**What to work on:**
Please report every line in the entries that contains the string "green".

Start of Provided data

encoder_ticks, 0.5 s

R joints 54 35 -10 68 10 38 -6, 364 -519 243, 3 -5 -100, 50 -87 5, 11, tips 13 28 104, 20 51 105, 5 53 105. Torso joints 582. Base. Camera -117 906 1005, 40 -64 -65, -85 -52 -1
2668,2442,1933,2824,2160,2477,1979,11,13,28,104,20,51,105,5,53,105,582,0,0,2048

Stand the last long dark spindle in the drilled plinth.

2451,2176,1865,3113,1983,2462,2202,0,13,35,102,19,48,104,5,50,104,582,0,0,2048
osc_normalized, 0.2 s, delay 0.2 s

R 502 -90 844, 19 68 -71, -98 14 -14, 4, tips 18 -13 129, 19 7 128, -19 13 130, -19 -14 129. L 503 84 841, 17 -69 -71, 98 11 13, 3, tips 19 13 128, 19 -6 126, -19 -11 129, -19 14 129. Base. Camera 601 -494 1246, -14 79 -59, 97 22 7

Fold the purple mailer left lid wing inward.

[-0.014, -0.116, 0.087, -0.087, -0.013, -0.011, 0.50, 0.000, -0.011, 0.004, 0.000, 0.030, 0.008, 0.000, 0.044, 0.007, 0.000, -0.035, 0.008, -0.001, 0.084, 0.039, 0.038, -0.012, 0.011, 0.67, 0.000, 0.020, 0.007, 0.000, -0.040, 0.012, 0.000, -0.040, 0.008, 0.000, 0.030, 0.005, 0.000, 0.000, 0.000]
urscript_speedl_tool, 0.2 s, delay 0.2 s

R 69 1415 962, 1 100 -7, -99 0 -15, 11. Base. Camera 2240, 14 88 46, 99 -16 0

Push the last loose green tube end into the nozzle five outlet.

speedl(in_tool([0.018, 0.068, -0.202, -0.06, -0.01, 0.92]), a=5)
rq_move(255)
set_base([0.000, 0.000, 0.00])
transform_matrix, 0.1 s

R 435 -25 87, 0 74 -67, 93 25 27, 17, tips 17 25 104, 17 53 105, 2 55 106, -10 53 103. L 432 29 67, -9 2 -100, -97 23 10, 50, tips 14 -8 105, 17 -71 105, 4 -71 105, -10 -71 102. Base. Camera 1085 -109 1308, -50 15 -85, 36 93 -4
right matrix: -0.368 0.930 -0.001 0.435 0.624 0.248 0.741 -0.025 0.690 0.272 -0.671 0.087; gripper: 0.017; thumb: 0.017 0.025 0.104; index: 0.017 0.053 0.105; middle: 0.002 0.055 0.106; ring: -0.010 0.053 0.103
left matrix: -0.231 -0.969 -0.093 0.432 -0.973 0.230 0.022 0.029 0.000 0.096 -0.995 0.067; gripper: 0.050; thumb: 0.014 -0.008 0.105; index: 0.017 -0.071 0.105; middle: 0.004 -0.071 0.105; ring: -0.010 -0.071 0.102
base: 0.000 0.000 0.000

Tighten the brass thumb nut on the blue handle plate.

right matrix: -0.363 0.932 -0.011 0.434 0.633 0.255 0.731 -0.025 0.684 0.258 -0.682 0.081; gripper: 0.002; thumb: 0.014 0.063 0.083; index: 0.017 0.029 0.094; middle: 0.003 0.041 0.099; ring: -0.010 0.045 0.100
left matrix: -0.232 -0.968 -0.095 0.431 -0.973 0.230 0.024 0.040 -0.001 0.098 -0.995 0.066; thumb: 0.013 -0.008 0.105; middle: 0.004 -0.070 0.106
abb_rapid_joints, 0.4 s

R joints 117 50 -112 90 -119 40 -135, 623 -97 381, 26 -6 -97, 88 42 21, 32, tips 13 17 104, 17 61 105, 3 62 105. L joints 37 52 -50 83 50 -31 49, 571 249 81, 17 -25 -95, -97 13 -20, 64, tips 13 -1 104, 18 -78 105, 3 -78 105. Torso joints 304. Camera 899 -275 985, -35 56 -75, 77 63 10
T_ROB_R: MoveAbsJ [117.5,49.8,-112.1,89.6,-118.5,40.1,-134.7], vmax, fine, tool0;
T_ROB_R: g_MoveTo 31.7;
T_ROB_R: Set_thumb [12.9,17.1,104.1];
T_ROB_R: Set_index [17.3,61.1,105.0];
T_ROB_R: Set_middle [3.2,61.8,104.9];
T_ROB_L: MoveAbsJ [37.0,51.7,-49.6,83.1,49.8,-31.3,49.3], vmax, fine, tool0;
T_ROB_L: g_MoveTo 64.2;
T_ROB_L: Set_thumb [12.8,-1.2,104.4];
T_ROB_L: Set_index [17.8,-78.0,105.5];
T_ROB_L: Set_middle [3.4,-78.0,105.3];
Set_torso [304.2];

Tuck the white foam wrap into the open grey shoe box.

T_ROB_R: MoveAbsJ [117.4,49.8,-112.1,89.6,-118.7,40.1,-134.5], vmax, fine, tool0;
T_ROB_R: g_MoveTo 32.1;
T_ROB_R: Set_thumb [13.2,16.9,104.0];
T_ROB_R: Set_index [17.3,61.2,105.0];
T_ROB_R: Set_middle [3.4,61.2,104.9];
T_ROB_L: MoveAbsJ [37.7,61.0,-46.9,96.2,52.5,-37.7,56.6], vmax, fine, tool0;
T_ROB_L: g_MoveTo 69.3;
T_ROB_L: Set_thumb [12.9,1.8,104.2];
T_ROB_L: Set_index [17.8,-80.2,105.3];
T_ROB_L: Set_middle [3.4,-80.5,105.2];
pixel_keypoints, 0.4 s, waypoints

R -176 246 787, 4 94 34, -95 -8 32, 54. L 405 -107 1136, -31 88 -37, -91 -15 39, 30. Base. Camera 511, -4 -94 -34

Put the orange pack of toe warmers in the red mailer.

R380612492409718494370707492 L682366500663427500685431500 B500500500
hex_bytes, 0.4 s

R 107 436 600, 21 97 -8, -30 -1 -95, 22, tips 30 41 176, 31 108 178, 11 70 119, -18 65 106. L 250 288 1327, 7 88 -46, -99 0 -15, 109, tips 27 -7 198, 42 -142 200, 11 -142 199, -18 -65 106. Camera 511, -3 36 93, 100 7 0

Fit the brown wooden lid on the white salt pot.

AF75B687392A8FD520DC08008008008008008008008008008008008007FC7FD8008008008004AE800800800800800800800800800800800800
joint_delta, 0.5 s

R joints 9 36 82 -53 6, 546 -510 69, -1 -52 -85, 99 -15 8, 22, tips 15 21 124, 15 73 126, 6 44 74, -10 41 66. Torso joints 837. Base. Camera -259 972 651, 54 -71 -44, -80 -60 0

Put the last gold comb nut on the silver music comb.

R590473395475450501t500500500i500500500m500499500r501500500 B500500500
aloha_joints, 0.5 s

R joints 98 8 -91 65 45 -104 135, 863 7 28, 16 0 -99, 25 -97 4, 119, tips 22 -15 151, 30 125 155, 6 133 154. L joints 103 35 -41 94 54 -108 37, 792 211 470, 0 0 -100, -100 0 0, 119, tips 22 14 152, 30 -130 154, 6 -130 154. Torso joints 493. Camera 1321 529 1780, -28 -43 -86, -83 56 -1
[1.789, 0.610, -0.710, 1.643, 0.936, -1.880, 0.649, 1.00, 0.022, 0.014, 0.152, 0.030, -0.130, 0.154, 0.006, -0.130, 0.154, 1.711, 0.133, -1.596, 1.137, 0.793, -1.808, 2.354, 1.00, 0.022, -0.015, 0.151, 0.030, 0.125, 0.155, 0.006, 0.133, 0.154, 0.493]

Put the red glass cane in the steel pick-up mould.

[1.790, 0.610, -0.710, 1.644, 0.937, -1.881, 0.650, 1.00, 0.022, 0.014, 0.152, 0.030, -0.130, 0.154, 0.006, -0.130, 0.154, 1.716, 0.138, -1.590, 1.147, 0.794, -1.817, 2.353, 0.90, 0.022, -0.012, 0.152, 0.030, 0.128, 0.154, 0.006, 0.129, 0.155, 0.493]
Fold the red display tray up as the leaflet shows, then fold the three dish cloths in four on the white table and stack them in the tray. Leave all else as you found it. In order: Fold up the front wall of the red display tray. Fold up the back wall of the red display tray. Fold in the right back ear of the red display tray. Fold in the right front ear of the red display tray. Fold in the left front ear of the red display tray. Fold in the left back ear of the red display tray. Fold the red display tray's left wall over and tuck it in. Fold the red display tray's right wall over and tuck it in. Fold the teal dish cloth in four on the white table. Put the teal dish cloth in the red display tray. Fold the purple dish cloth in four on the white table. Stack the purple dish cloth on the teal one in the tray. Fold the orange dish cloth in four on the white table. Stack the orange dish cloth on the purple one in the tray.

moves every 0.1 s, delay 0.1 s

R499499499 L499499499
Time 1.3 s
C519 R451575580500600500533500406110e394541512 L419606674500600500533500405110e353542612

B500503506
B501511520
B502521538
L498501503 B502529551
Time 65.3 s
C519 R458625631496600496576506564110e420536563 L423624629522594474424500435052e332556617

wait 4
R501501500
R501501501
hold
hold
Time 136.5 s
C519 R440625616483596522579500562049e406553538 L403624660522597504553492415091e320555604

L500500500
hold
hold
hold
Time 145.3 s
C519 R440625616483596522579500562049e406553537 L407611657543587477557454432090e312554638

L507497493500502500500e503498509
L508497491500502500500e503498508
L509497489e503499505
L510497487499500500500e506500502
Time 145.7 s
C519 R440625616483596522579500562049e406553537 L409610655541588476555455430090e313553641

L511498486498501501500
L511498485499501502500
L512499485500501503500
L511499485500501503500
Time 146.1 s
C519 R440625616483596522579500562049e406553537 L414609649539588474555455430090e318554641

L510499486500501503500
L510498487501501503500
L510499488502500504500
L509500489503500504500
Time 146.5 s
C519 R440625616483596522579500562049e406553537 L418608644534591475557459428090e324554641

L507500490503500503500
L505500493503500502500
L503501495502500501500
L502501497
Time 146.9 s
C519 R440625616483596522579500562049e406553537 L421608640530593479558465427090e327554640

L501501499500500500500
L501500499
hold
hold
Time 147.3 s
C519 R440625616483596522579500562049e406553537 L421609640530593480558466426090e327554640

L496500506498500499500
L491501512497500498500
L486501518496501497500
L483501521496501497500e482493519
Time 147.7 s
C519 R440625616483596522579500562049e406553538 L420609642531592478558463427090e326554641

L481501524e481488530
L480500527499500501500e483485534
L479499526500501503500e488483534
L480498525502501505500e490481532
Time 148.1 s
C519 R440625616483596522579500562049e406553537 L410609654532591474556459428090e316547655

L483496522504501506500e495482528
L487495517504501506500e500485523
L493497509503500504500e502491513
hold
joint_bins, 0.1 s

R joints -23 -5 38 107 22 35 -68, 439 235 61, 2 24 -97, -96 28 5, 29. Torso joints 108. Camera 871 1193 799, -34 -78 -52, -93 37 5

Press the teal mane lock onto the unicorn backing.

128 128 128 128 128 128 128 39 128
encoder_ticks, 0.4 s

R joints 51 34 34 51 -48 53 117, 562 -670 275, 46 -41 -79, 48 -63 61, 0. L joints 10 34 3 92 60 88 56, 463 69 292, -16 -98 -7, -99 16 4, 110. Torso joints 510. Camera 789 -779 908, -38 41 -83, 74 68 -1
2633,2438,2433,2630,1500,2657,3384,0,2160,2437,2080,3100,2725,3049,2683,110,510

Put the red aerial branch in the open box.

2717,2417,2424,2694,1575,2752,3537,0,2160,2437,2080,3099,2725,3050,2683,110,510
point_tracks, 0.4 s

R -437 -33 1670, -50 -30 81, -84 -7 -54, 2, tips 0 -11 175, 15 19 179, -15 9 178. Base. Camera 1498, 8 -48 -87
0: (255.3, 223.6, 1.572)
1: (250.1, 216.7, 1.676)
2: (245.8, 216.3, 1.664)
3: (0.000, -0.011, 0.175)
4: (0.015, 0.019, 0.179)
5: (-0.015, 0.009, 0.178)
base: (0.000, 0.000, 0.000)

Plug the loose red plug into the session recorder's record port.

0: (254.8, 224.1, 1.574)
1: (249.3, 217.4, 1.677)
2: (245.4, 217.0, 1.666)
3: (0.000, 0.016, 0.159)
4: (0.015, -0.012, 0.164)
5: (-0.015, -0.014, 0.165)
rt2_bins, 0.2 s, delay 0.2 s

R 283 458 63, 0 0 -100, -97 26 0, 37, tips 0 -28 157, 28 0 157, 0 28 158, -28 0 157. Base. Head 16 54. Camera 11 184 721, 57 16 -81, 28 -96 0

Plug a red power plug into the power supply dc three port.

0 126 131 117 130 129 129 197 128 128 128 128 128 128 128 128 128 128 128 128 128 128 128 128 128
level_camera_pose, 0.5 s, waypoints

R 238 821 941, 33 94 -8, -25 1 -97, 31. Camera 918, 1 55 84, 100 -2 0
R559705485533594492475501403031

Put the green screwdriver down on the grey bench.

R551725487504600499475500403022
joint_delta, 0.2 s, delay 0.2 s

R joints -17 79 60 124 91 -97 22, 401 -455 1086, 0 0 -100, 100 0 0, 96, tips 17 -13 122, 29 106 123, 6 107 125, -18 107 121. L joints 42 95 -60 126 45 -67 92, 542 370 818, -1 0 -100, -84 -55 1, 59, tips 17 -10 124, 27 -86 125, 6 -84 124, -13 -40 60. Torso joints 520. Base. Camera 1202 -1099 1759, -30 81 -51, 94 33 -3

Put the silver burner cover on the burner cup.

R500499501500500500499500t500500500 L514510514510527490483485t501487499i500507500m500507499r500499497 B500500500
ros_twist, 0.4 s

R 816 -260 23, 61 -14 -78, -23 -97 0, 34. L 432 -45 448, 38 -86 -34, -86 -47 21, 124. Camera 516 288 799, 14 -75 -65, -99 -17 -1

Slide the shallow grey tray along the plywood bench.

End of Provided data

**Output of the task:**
Push the last loose green tube end into the nozzle five outlet.
Put the green screwdriver down on the grey bench.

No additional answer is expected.